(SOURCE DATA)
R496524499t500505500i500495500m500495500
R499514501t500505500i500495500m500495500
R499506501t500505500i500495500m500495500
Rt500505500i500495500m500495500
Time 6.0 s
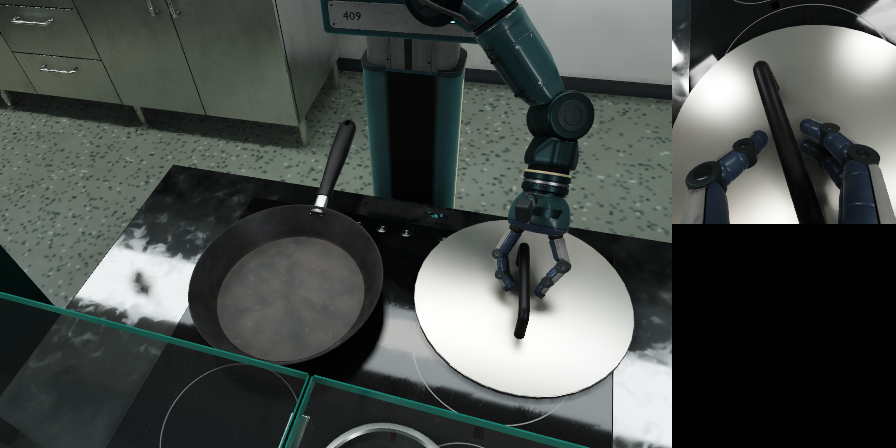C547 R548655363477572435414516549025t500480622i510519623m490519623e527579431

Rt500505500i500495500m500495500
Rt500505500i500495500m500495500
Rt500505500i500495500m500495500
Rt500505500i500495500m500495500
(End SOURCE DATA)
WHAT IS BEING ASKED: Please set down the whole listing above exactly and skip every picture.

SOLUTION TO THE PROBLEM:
R496524499t500505500i500495500m500495500
R499514501t500505500i500495500m500495500
R499506501t500505500i500495500m500495500
Rt500505500i500495500m500495500
Time 6.0 s
C547 R548655363477572435414516549025t500480622i510519623m490519623e527579431

Rt500505500i500495500m500495500
Rt500505500i500495500m500495500
Rt500505500i500495500m500495500
Rt500505500i500495500m500495500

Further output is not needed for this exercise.